We had parked a distance from the main town and walked through the suburbs, new and old to reach the town centre. On the way back I couldn’t resist taking snaps of this interesting domicile.

We guessed this was their security device.

We had one last stop on our journey through Louisiana. Baton Rouge and the state capital building.

As we drove in, we passed one of the 29 locks of the upper Mississippi River, the Port Allen lock. It is the largest free-floating lock of its kind and also one of the busiest.

We drove over the Huey P. Long bridge, opened in 1935 to commemorate the Governor, who was also assassinated in the same year.

We headed for the CBD and the State Capitol Building which is situated among beautiful parklands adjacent the Mississippi River.  They also have the most adorable squirrels and this one posed every so nicely for his photo.

They also have, as we’ve discovered at each of the State Capital buildings we’ve visited, a replica Liberty bell.

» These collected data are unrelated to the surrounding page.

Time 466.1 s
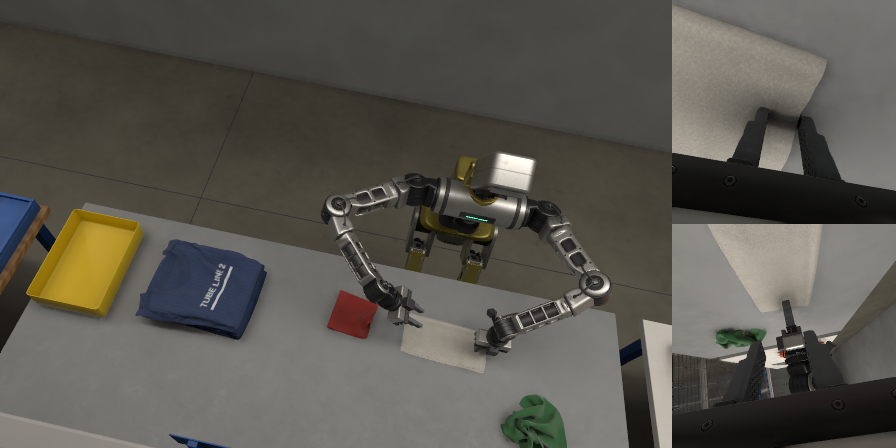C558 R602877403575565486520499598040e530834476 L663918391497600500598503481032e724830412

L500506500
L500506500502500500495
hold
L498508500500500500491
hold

The capital building is 137 meters tall with 34 stories. Two separate lifts whisk visitors up 27 floors to an observation deck with 360-degree views of the city.

We were also able to wander around and enjoy the grandeur of the halls of power, so to speak.

Including the Senate chamber that was in session but had broken for lunch.

Our last stop in Louisiana was the historic town of Natchez. Settled by the French in 1716 it is the oldest non-native settled region on the Mississippi River and where we picked up the Natchez Trace Parkway, all the way to Nashville, Tennessee.